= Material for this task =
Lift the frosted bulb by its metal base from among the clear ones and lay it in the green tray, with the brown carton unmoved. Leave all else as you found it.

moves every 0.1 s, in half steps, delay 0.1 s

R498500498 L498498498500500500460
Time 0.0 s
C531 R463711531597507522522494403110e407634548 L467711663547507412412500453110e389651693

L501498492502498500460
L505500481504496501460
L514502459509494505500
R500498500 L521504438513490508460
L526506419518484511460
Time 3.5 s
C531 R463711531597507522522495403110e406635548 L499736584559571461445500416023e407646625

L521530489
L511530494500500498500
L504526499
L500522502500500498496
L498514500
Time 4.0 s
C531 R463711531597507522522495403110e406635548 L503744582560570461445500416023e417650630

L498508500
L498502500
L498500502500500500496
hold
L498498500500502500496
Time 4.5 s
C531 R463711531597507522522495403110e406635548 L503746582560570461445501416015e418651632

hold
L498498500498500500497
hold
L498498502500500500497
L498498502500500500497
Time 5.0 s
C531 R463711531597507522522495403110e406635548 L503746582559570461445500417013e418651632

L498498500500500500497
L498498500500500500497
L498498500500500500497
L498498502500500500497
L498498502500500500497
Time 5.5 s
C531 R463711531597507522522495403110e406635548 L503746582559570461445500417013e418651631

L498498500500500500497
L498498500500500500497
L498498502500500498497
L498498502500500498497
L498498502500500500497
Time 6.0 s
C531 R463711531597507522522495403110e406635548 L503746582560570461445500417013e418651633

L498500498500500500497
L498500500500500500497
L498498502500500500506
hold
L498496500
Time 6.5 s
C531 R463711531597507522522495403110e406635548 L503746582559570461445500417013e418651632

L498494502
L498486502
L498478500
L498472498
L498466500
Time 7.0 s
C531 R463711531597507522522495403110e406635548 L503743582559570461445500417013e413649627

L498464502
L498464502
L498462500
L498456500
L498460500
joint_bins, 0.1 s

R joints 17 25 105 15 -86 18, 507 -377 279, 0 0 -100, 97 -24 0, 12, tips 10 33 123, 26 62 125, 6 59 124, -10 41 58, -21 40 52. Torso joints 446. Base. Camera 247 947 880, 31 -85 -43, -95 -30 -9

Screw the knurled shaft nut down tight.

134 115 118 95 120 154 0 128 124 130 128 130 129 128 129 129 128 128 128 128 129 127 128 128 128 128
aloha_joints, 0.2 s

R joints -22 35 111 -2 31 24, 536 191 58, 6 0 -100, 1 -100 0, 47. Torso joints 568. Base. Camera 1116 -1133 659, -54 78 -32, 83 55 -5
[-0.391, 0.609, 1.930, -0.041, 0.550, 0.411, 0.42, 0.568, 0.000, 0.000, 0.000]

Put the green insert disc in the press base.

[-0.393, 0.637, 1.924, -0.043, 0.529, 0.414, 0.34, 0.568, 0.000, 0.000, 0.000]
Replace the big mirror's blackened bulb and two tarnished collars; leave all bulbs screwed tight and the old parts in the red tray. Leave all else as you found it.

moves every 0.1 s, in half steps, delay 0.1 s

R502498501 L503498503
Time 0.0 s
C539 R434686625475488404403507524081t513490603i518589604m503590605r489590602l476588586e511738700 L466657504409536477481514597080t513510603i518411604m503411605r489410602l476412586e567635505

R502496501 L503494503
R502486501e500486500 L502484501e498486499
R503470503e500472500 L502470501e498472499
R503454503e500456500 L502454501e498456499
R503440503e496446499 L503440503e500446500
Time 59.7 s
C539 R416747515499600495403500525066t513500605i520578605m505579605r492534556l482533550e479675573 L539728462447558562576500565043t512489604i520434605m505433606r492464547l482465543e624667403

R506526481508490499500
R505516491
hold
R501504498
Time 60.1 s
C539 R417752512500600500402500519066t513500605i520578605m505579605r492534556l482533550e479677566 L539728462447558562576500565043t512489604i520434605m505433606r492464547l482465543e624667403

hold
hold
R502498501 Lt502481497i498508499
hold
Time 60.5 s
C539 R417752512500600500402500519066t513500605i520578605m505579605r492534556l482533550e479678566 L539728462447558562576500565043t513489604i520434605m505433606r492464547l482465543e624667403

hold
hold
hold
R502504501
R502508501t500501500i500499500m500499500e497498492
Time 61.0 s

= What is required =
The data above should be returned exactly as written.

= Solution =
Lift the frosted bulb by its metal base from among the clear ones and lay it in the green tray, with the brown carton unmoved. Leave all else as you found it.

moves every 0.1 s, in half steps, delay 0.1 s

R498500498 L498498498500500500460
Time 0.0 s
C531 R463711531597507522522494403110e407634548 L467711663547507412412500453110e389651693

L501498492502498500460
L505500481504496501460
L514502459509494505500
R500498500 L521504438513490508460
L526506419518484511460
Time 3.5 s
C531 R463711531597507522522495403110e406635548 L499736584559571461445500416023e407646625

L521530489
L511530494500500498500
L504526499
L500522502500500498496
L498514500
Time 4.0 s
C531 R463711531597507522522495403110e406635548 L503744582560570461445500416023e417650630

L498508500
L498502500
L498500502500500500496
hold
L498498500500502500496
Time 4.5 s
C531 R463711531597507522522495403110e406635548 L503746582560570461445501416015e418651632

hold
L498498500498500500497
hold
L498498502500500500497
L498498502500500500497
Time 5.0 s
C531 R463711531597507522522495403110e406635548 L503746582559570461445500417013e418651632

L498498500500500500497
L498498500500500500497
L498498500500500500497
L498498502500500500497
L498498502500500500497
Time 5.5 s
C531 R463711531597507522522495403110e406635548 L503746582559570461445500417013e418651631

L498498500500500500497
L498498500500500500497
L498498502500500498497
L498498502500500498497
L498498502500500500497
Time 6.0 s
C531 R463711531597507522522495403110e406635548 L503746582560570461445500417013e418651633

L498500498500500500497
L498500500500500500497
L498498502500500500506
hold
L498496500
Time 6.5 s
C531 R463711531597507522522495403110e406635548 L503746582559570461445500417013e418651632

L498494502
L498486502
L498478500
L498472498
L498466500
Time 7.0 s
C531 R463711531597507522522495403110e406635548 L503743582559570461445500417013e413649627

L498464502
L498464502
L498462500
L498456500
L498460500
joint_bins, 0.1 s

R joints 17 25 105 15 -86 18, 507 -377 279, 0 0 -100, 97 -24 0, 12, tips 10 33 123, 26 62 125, 6 59 124, -10 41 58, -21 40 52. Torso joints 446. Base. Camera 247 947 880, 31 -85 -43, -95 -30 -9

Screw the knurled shaft nut down tight.

134 115 118 95 120 154 0 128 124 130 128 130 129 128 129 129 128 128 128 128 129 127 128 128 128 128
aloha_joints, 0.2 s

R joints -22 35 111 -2 31 24, 536 191 58, 6 0 -100, 1 -100 0, 47. Torso joints 568. Base. Camera 1116 -1133 659, -54 78 -32, 83 55 -5
[-0.391, 0.609, 1.930, -0.041, 0.550, 0.411, 0.42, 0.568, 0.000, 0.000, 0.000]

Put the green insert disc in the press base.

[-0.393, 0.637, 1.924, -0.043, 0.529, 0.414, 0.34, 0.568, 0.000, 0.000, 0.000]
Replace the big mirror's blackened bulb and two tarnished collars; leave all bulbs screwed tight and the old parts in the red tray. Leave all else as you found it.

moves every 0.1 s, in half steps, delay 0.1 s

R502498501 L503498503
Time 0.0 s
C539 R434686625475488404403507524081t513490603i518589604m503590605r489590602l476588586e511738700 L466657504409536477481514597080t513510603i518411604m503411605r489410602l476412586e567635505

R502496501 L503494503
R502486501e500486500 L502484501e498486499
R503470503e500472500 L502470501e498472499
R503454503e500456500 L502454501e498456499
R503440503e496446499 L503440503e500446500
Time 59.7 s
C539 R416747515499600495403500525066t513500605i520578605m505579605r492534556l482533550e479675573 L539728462447558562576500565043t512489604i520434605m505433606r492464547l482465543e624667403

R506526481508490499500
R505516491
hold
R501504498
Time 60.1 s
C539 R417752512500600500402500519066t513500605i520578605m505579605r492534556l482533550e479677566 L539728462447558562576500565043t512489604i520434605m505433606r492464547l482465543e624667403

hold
hold
R502498501 Lt502481497i498508499
hold
Time 60.5 s
C539 R417752512500600500402500519066t513500605i520578605m505579605r492534556l482533550e479678566 L539728462447558562576500565043t513489604i520434605m505433606r492464547l482465543e624667403

hold
hold
hold
R502504501
R502508501t500501500i500499500m500499500e497498492
Time 61.0 s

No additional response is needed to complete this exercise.